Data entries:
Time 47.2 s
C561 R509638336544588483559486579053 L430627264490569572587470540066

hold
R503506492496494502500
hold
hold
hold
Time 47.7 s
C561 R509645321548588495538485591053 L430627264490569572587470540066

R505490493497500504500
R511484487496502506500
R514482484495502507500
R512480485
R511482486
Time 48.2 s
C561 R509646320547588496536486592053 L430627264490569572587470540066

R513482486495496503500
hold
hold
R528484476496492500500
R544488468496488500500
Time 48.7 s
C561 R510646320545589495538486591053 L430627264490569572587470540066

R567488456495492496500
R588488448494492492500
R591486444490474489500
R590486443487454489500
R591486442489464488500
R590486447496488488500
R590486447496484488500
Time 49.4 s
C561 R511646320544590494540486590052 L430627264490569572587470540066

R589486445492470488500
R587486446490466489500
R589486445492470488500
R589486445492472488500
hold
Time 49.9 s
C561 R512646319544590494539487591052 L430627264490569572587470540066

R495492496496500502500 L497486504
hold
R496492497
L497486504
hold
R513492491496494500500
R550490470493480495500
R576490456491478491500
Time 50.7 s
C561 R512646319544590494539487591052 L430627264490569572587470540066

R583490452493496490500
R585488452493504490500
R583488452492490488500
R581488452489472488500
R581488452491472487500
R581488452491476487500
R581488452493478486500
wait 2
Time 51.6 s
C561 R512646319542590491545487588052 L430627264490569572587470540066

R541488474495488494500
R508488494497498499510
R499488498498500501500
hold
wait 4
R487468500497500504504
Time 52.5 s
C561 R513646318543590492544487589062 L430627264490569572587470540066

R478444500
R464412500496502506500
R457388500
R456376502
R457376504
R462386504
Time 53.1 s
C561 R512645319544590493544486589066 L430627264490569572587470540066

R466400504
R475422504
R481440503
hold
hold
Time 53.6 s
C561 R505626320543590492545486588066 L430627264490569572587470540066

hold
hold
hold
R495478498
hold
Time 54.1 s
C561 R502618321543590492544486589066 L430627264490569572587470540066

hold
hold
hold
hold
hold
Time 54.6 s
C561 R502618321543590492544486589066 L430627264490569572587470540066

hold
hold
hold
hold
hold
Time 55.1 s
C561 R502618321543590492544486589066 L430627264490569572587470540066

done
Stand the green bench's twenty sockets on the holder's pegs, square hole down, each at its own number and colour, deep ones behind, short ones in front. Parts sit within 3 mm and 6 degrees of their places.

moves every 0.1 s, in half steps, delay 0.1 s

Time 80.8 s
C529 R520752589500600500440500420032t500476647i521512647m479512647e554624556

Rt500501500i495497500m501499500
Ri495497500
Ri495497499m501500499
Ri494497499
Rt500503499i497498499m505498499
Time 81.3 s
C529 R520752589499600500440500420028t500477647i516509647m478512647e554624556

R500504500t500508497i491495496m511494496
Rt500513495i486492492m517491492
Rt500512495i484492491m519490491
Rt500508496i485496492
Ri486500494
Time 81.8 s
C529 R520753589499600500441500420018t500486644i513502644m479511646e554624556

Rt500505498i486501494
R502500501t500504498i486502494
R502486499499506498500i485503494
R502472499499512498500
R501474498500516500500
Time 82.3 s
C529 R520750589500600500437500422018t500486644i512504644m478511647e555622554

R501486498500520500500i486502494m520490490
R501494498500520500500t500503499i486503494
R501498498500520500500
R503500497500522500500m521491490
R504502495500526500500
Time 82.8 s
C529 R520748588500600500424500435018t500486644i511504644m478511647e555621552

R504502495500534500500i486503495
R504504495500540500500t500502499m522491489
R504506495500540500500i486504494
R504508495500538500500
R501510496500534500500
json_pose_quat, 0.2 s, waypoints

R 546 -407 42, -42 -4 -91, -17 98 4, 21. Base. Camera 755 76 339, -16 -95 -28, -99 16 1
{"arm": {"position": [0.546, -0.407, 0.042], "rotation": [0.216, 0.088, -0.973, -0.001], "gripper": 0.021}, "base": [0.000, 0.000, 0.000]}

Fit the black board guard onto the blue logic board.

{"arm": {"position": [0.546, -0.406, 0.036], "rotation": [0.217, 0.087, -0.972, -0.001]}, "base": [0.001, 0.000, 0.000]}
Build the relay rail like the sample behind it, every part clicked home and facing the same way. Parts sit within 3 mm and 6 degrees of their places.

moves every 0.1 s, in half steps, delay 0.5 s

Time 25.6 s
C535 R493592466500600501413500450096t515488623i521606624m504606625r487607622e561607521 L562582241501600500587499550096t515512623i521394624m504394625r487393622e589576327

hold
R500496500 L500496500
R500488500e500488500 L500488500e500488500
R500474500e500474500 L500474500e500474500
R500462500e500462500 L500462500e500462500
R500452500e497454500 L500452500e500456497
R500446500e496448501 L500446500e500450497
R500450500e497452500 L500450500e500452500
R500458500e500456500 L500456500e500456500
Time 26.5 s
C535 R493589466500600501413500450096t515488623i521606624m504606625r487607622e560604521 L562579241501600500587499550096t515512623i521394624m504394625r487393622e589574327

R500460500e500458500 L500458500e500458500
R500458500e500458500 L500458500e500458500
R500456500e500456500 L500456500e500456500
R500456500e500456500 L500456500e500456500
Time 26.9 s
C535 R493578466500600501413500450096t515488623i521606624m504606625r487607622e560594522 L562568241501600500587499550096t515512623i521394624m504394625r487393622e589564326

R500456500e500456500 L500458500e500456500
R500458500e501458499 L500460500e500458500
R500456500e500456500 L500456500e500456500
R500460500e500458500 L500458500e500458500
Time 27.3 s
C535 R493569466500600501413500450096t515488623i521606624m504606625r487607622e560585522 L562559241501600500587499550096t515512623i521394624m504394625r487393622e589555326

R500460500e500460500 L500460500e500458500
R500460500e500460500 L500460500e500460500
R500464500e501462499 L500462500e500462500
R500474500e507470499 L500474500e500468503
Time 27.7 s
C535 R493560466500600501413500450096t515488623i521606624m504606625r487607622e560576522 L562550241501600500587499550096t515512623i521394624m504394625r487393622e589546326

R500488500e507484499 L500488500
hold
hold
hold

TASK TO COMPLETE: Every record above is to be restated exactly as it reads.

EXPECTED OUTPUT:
Time 47.2 s
C561 R509638336544588483559486579053 L430627264490569572587470540066

hold
R503506492496494502500
hold
hold
hold
Time 47.7 s
C561 R509645321548588495538485591053 L430627264490569572587470540066

R505490493497500504500
R511484487496502506500
R514482484495502507500
R512480485
R511482486
Time 48.2 s
C561 R509646320547588496536486592053 L430627264490569572587470540066

R513482486495496503500
hold
hold
R528484476496492500500
R544488468496488500500
Time 48.7 s
C561 R510646320545589495538486591053 L430627264490569572587470540066

R567488456495492496500
R588488448494492492500
R591486444490474489500
R590486443487454489500
R591486442489464488500
R590486447496488488500
R590486447496484488500
Time 49.4 s
C561 R511646320544590494540486590052 L430627264490569572587470540066

R589486445492470488500
R587486446490466489500
R589486445492470488500
R589486445492472488500
hold
Time 49.9 s
C561 R512646319544590494539487591052 L430627264490569572587470540066

R495492496496500502500 L497486504
hold
R496492497
L497486504
hold
R513492491496494500500
R550490470493480495500
R576490456491478491500
Time 50.7 s
C561 R512646319544590494539487591052 L430627264490569572587470540066

R583490452493496490500
R585488452493504490500
R583488452492490488500
R581488452489472488500
R581488452491472487500
R581488452491476487500
R581488452493478486500
wait 2
Time 51.6 s
C561 R512646319542590491545487588052 L430627264490569572587470540066

R541488474495488494500
R508488494497498499510
R499488498498500501500
hold
wait 4
R487468500497500504504
Time 52.5 s
C561 R513646318543590492544487589062 L430627264490569572587470540066

R478444500
R464412500496502506500
R457388500
R456376502
R457376504
R462386504
Time 53.1 s
C561 R512645319544590493544486589066 L430627264490569572587470540066

R466400504
R475422504
R481440503
hold
hold
Time 53.6 s
C561 R505626320543590492545486588066 L430627264490569572587470540066

hold
hold
hold
R495478498
hold
Time 54.1 s
C561 R502618321543590492544486589066 L430627264490569572587470540066

hold
hold
hold
hold
hold
Time 54.6 s
C561 R502618321543590492544486589066 L430627264490569572587470540066

hold
hold
hold
hold
hold
Time 55.1 s
C561 R502618321543590492544486589066 L430627264490569572587470540066

done
Stand the green bench's twenty sockets on the holder's pegs, square hole down, each at its own number and colour, deep ones behind, short ones in front. Parts sit within 3 mm and 6 degrees of their places.

moves every 0.1 s, in half steps, delay 0.1 s

Time 80.8 s
C529 R520752589500600500440500420032t500476647i521512647m479512647e554624556

Rt500501500i495497500m501499500
Ri495497500
Ri495497499m501500499
Ri494497499
Rt500503499i497498499m505498499
Time 81.3 s
C529 R520752589499600500440500420028t500477647i516509647m478512647e554624556

R500504500t500508497i491495496m511494496
Rt500513495i486492492m517491492
Rt500512495i484492491m519490491
Rt500508496i485496492
Ri486500494
Time 81.8 s
C529 R520753589499600500441500420018t500486644i513502644m479511646e554624556

Rt500505498i486501494
R502500501t500504498i486502494
R502486499499506498500i485503494
R502472499499512498500
R501474498500516500500
Time 82.3 s
C529 R520750589500600500437500422018t500486644i512504644m478511647e555622554

R501486498500520500500i486502494m520490490
R501494498500520500500t500503499i486503494
R501498498500520500500
R503500497500522500500m521491490
R504502495500526500500
Time 82.8 s
C529 R520748588500600500424500435018t500486644i511504644m478511647e555621552

R504502495500534500500i486503495
R504504495500540500500t500502499m522491489
R504506495500540500500i486504494
R504508495500538500500
R501510496500534500500
json_pose_quat, 0.2 s, waypoints

R 546 -407 42, -42 -4 -91, -17 98 4, 21. Base. Camera 755 76 339, -16 -95 -28, -99 16 1
{"arm": {"position": [0.546, -0.407, 0.042], "rotation": [0.216, 0.088, -0.973, -0.001], "gripper": 0.021}, "base": [0.000, 0.000, 0.000]}

Fit the black board guard onto the blue logic board.

{"arm": {"position": [0.546, -0.406, 0.036], "rotation": [0.217, 0.087, -0.972, -0.001]}, "base": [0.001, 0.000, 0.000]}
Build the relay rail like the sample behind it, every part clicked home and facing the same way. Parts sit within 3 mm and 6 degrees of their places.

moves every 0.1 s, in half steps, delay 0.5 s

Time 25.6 s
C535 R493592466500600501413500450096t515488623i521606624m504606625r487607622e561607521 L562582241501600500587499550096t515512623i521394624m504394625r487393622e589576327

hold
R500496500 L500496500
R500488500e500488500 L500488500e500488500
R500474500e500474500 L500474500e500474500
R500462500e500462500 L500462500e500462500
R500452500e497454500 L500452500e500456497
R500446500e496448501 L500446500e500450497
R500450500e497452500 L500450500e500452500
R500458500e500456500 L500456500e500456500
Time 26.5 s
C535 R493589466500600501413500450096t515488623i521606624m504606625r487607622e560604521 L562579241501600500587499550096t515512623i521394624m504394625r487393622e589574327

R500460500e500458500 L500458500e500458500
R500458500e500458500 L500458500e500458500
R500456500e500456500 L500456500e500456500
R500456500e500456500 L500456500e500456500
Time 26.9 s
C535 R493578466500600501413500450096t515488623i521606624m504606625r487607622e560594522 L562568241501600500587499550096t515512623i521394624m504394625r487393622e589564326

R500456500e500456500 L500458500e500456500
R500458500e501458499 L500460500e500458500
R500456500e500456500 L500456500e500456500
R500460500e500458500 L500458500e500458500
Time 27.3 s
C535 R493569466500600501413500450096t515488623i521606624m504606625r487607622e560585522 L562559241501600500587499550096t515512623i521394624m504394625r487393622e589555326

R500460500e500460500 L500460500e500458500
R500460500e500460500 L500460500e500460500
R500464500e501462499 L500462500e500462500
R500474500e507470499 L500474500e500468503
Time 27.7 s
C535 R493560466500600501413500450096t515488623i521606624m504606625r487607622e560576522 L562550241501600500587499550096t515512623i521394624m504394625r487393622e589546326

R500488500e507484499 L500488500
hold
hold
hold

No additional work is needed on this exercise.